Work With Us
Guide to accessing the Centre
The key steps involved in the initiation of a study, incorporation of Centre-specific information into applications for funding and ethical approval, and performance of the study are:
- Contact our CIVI Admin staff with your study expression of interest and a Costings Request form will be provided to you.
- Discuss your project plans with Dr David Cousins or Dr Pete Thelwall, if required.
- If your study is accepted, study costs will be finalised and relevant information provided to you for your ethics application; it is our policy that scanner safety information provided by our MR physics team is incorporated into applications for ethical approval.
- Submit your grant application and ethics application and notify the Centre of successful funding and ethical approval.
- Your study is registered with us once all approvals are in place.
- Schedule your study scans and attend MR safety training, if applicable.

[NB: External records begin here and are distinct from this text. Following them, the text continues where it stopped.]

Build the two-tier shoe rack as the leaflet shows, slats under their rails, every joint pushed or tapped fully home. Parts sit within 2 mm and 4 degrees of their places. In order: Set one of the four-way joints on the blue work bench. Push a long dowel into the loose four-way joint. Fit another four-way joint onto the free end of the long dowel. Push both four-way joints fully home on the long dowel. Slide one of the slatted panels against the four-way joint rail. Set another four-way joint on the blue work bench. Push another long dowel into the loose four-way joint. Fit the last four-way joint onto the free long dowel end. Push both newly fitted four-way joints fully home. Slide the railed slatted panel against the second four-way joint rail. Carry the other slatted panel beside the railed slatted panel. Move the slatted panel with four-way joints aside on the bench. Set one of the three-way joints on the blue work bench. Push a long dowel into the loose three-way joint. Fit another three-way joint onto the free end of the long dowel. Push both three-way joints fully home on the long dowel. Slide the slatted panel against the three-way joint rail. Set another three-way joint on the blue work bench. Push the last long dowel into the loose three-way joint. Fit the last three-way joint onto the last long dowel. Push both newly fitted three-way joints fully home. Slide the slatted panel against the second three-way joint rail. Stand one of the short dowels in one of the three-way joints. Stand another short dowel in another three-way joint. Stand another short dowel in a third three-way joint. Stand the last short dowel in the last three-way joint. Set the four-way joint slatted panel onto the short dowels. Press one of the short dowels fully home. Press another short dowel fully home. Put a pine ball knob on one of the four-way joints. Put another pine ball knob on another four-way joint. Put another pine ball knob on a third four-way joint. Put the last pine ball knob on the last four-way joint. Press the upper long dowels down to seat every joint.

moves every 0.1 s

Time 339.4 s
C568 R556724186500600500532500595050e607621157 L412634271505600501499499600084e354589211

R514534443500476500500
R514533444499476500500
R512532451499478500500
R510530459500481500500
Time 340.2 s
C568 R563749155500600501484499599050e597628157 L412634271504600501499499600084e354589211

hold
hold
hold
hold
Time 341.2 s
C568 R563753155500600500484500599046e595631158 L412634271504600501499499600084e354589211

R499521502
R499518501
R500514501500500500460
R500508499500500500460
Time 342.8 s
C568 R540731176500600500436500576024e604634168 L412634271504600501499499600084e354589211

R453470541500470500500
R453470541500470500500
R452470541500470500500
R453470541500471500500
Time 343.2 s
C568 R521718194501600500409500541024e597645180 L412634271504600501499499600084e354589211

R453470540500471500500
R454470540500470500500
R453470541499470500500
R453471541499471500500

Details of the documents required to undertake scanning at the Centre can be found in steps in launching a study
Key steps in study imitation
The steps are similar for all CIVI facilities
After making contact, we will ask you to complete Costing Request form in which you will need to outline the nature of the study as well as the facilities you need access to. Details of the stages and documents required are outlined in steps in launching a study. The information you provide will allow the CIVI team to establish whether we have the capacity and capability to support your research. You may wish to speak to one of the physicists or clinicians when completing this form. Once capacity, capability and costings have been agreed, you can proceed with the grant application. If successful, we can support study set up, which includes registration at NMRC, research staff induction and safety training, finalising of MRI sequences and the logistics of scan booking, and clinical room use.
Research scans
NMRC works collaboratively with researchers across a broad range of disciplines, conducting clinical and healthy volunteer research.
We would be happy to discuss any research proposal, from novel development to delivery of established protocols. In any project, it is important that we are consulted early so that we can better assist with study design, development, and conduct. It is particularly important that we are involved before the process of ethics application, to support the correct statements regarding safety and radiology reporting for incidental findings.